Crown, defence wrap up in abuse case
THE lawyer of a man accused of raping his two stepdaughters over several years says the girls concocted the allegations because the defendant broke their mother’s heart.
The man, who has name suppression, has spent the week on trial in the Dunedin District Court facing 14 sex charges, including rapes.
Yesterday, after four days of evidence, both Crown and defence closed their cases.
Defence counsel David More said his client’s story was straightforward — it simply did not happen.
‘‘They turned on him because he walked out on their mother,’’ Mr More said.
The court previously heard how the defendant had left the Dunedin family home multiple times but in 2014 he moved to Mosgiel permanently.
In January 2015, the girls made disclosures of sexual abuse to their mother, but she did not believe them and they continued to spend some weekends at the man’s new home.
It was only in June, when the younger complainant talked to a friend, that teachers were alerted and then the police.
Initially, her older sister said nothing had happened to her, but some weeks later, she was interviewed by police and claimed she had been raped at least 50 times by the man.
Mr More suggested if even half of what the teens had said was true, the offending would have been uncovered significantly earlier.
And he also took issue with the similarity between the girls’ stories, despite the fact they each claimed never to have discussed the case together.
‘‘The allegations are remarkably similar,’’ Mr More said.
The complainants gave evidence the alleged abuse began with hugs and back rubs but progressed to molestation and rape.
‘‘The defendant wasn’t only the partner of [the complainants’ mother] but he became the father figure and, indeed, was called ‘dad’ by both girls in just over a year,’’ Crown prosecutor Marie Grills said.
‘‘They trusted him. They didn’t have a father figure in their lives and he became dad.’’
She said the long delay in the girls finally coming forward was typical in cases of this type.
Ms Grills expected the jury to have issues with the girls’ mother, who presented as a ‘‘complicated and not attractive person’’.
‘‘She was clearly in love with the defendant throughout,’’ she said.

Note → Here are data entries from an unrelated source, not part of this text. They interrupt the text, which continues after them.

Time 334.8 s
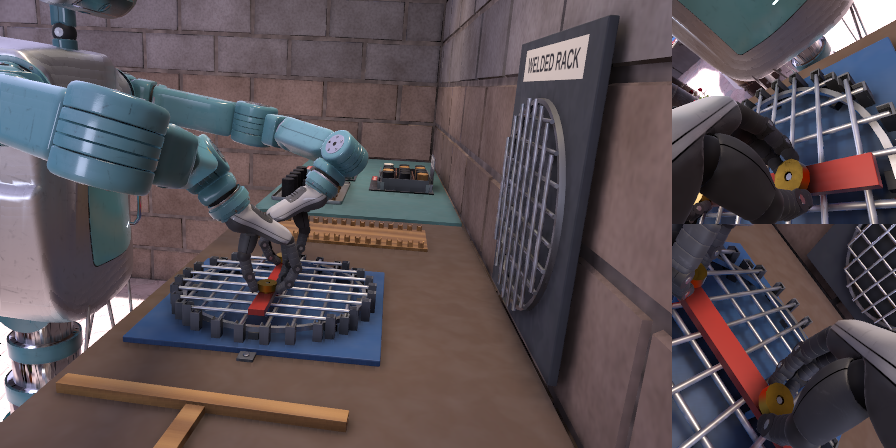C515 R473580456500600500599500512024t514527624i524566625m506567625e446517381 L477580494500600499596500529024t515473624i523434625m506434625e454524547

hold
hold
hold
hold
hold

Despite her daughters’ reluctance to spend time with the man, the woman would tell him they were keen to visit.
‘‘She really facilitated the defendant having access to her daughters, after they said [the abuse] was happening,’’ Ms Grills said.
The ultimate issue on which the Crown case turned, she said, was simply whether the jury believed the two teenagers.
The differing nature of their evidence gave them credibility, Ms Grills said.
The younger girl spoke in graphic detail when asked what had happened, while her sister was less forthcoming — ‘‘some one who had tried, it seems successfully, to shut it out’’.
The prosecutor also pointed to the fact the girls did not try to demonise their stepfather as evidence of their honesty.
‘‘These are not vindictive girls trying to create a story; trying to paint the defendant as black through and through. They’re girls caught between their mother’s emotion and the defendant’s manipulation,’’ Ms Grills said.
Judge Kevin Phillips will sum up the case on Monday before the jury begins deliberations.